Whether it was 2 billion years ago or 1 billion or even today, if you lived on Mars, life would be the same. To be clearer, there wouldn't be any. At least not that we know of.
The Martian Environment 1 Billion Years Ago
So, here you are in the middle of the red desert. The atmosphere is thin, composed mostly of carbon dioxide. And the surface pressure is low, about 1% of Earth's. Surface water doesn't exist, or if it does, it doesn't last. It vaporizes.
Plus, it's freezing. By now, the average surface temperature has plummeted to about -60°C (-76°F). But occasionally, Olympus Mons erupts and warms up the surrounding area.
Olympus Mons: The Giant That Shaped Mars
If you don't know, Olympus Mons isn't your average volcano. At about 22 kilometers or 14 miles high, it's the largest volcano in the solar system. Yeah, three times taller than Mount Everest and about the size of the entire state of Arizona.
It started forming 3.5 billion years ago. For billions of years, it was growing, turning into a giant. It was able to do this without any interference because Mars doesn't have plate tectonics beneath its crust to move this mountain around.
And 1 billion years ago, it was still active. Not as active as in its best years, but it wasn't dormant. It spewed lava for hundreds of kilometers and reshaped and warmed the Martian surface around it. Back then, it could have been a Martian's last resort.
That underground heat could have created hydrothermal systems, which are a really good place for microbes to hide from the harsh surface conditions. Today, Olympus Mons is silent, just a giant feature on the Martian surface, one that's visible from space.
Mars Today: A World Forever Changed
From this point on, Mars didn't change much. Without an atmosphere or water, its surface is primarily changed by erosion, some late-stage volcanism, and lava flows. Strong winds also shape Mars, creating sand dunes and flattening the plains.
There could be underground water, but no oceans. And here and there, there's faint evidence of life like these leopard spots on rocks that shouldn't have spots.
The Challenge of Future Exploration
The search for life on Mars is going to get harder as time goes on. The spacecraft we send now, we decontaminate them as much as we can so that if we do find organic molecules or possible biosignatures, we're pretty sure that it's not contamination brought from Earth.
But once we start sending people up there—we're just bags of microbes and germs, right?—finding unambiguous signs of life is going to be harder because we're not going to be sure that it's not contaminants that we brought ourselves to Mars.

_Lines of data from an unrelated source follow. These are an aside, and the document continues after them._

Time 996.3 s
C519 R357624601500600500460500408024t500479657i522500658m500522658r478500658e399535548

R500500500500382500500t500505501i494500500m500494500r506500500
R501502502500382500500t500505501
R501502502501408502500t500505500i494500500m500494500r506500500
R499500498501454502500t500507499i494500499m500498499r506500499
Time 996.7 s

Getting the Samples Back to Earth
While Perseverance has collected a number of samples, we still have to get those samples back to Earth so we can study them properly. The current plan is a sample return mission in 2030, with the samples expected to come back to Earth in 2031.

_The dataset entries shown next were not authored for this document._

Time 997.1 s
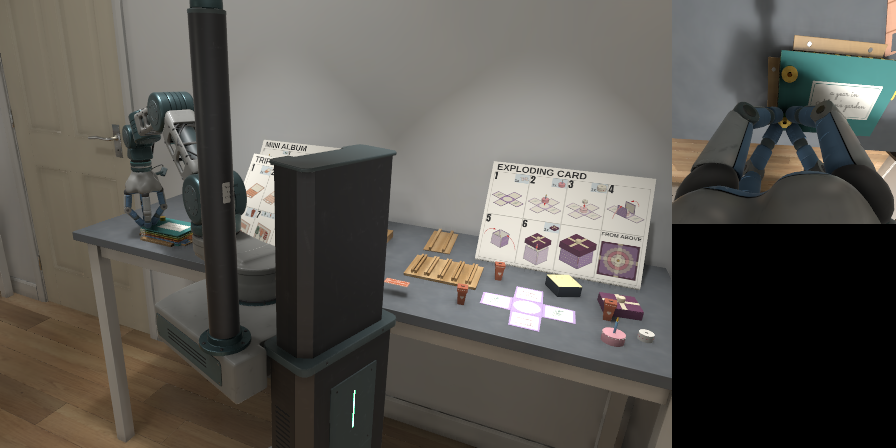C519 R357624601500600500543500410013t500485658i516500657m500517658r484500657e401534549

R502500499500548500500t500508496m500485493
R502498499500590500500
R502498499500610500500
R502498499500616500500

Getting those rocks back is a complicated process. NASA is looking at sending a whole team of robots to get these samples and bring them back to Earth on a European Space Agency orbiter. But until that happens, we won't know for sure if there was ancient life on Mars.
Conclusion: Mars's Lost Potential
Mars represents one of the most compelling stories in our solar system—a world that could have been. From a potentially habitable planet with oceans, rivers, and possibly teeming microbial life, Mars transformed into the frozen desert we know today.
The recent discoveries by Perseverance rover give us tantalizing hints that life may have indeed taken hold on ancient Mars during its most habitable periods. If confirmed, these findings would revolutionize our understanding of life in the universe and remind us that habitability is a fragile, temporary gift that planets can lose.
Maybe one day you'll set foot on Mars, build a base, grow some potatoes, and try your best to survive on this ancient world that once held such promise for life. The red planet stands as both a cautionary tale and a source of hope—showing us what Earth could become, while also demonstrating that life finds a way to leave its mark across billions of years.